Одним из направлений структурной лингвистики, которое возникло в 50-е гг. XX века, стала генеративная лингвистика, основателем которой является Н. Хомский. В основе генеративной лингвистики лежит представление о порождающей модели языка, то есть процесс моделирования языка - порождение речи - происходит от синтаксиса к фонологии, от самых абстрактных синтаксических фигур к простейшим элементам языковой структуры.

Цель генеративной процедуры - перейти от поверхностной структуры к глубинной путем анализа трансформаций (Хомский, 1972). Цель психоанализа - выйти от сознательного к бессознательному при помощи анализа механизмов защиты. Глубинная структура, таким образом, представляется функционально чем-то схожим с бессознательным. Трансформации в генеративной лингвистике и соответствующие им "приемы выразительности" в генеративной поэтике напоминают "механизмы защиты" бессознательного в психоананализе.

В генеративной лингвистике это такие трансформации: пассивная, вопросительная, номинативная, например:

Активная конструкция - Мальчик ест мороженое.

Пассивная конструкция - Мороженое съедается мальчиком.

Негативная конструкция - Мальчик не ест мороженого.

Вопросительная конструкция - Ест ли мальчик морожение?

Номинативная конструкция - Мороженое, съедаемое мальчиком.

Глубинная структура, выявляемая путем этих трансформаций: актант-субъект (мальчик), актант-объект (мороженое) и нетранзитивное отношение поедания, устанавливаемое между ними, - сообщает то более общее и в определенном смысле сокровенное, маскируемое поверхностными структурами: не вопрос, не утверждение, не отрицание, не констатация, не инверсия актантов, даже не язык вовсе - некое абстрактное надъязыковое бессознательное. Мысль в чистом виде. Мысль о мальчике и съедании им мороженого. Мысль, не замаскированная, не перелицованная речью, если воспользоваться афоризмом из "Трактата" Витгенштейна.

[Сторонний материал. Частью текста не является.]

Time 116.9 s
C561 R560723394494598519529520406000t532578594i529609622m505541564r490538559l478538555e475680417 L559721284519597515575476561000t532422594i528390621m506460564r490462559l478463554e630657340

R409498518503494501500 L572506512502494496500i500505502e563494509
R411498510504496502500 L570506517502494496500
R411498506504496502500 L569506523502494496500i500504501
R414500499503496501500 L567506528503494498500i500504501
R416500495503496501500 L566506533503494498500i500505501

В генеративной поэтике лингвистическим трансформациям соответствуют приемы выразительности - контраст, совмещение, сгущение, затемнение, конкретизация, варьирование, увеличение, обобщение. В статье "Инварианты Пушкина" А. К. Жолковский так формулирует основной потаенный смысл, "тему" (соответствующую языковой глубинной структуре) всего творчества Пушкина: "объективный интерес к действительности, осмысляемый как поле взаимодействия амбивалентно оцениваемых начал "изменчивость, неупорядоченность" и "неизменность, упорядоченность" сокращенно 'амбивалентное противопоставление изменчивость/неизменность', или просто 'изменчивость/неизменность' ".

В дальнейшем эта абстрактная тема подвергается в творчестве Пушкина конкретизации и варьированию. Например, "в физической зоне 'изменчивость / неизменность' предстает в виде противопоставлений 'движение / покой'; 'хаотичность / упорядоченность'; 'прочность / разрушение'; 'газообразность / жидкость,' 'мягкость / твердость'; легкость / тяжесть'; 'жар / холод'; 'свет / тьма' и нек. др.; в биологической 'жизнь / смерть'; 'здоровье / болезнь'; в психологической - 'страсть / бесстрастие', 'неумеренность / мера'; 'вдохновение / отсутствие вдохновения'; 'авторское желание славы и отклика / равнодушие к чужому мнению'; в социальной - 'свобода' / 'неволя'.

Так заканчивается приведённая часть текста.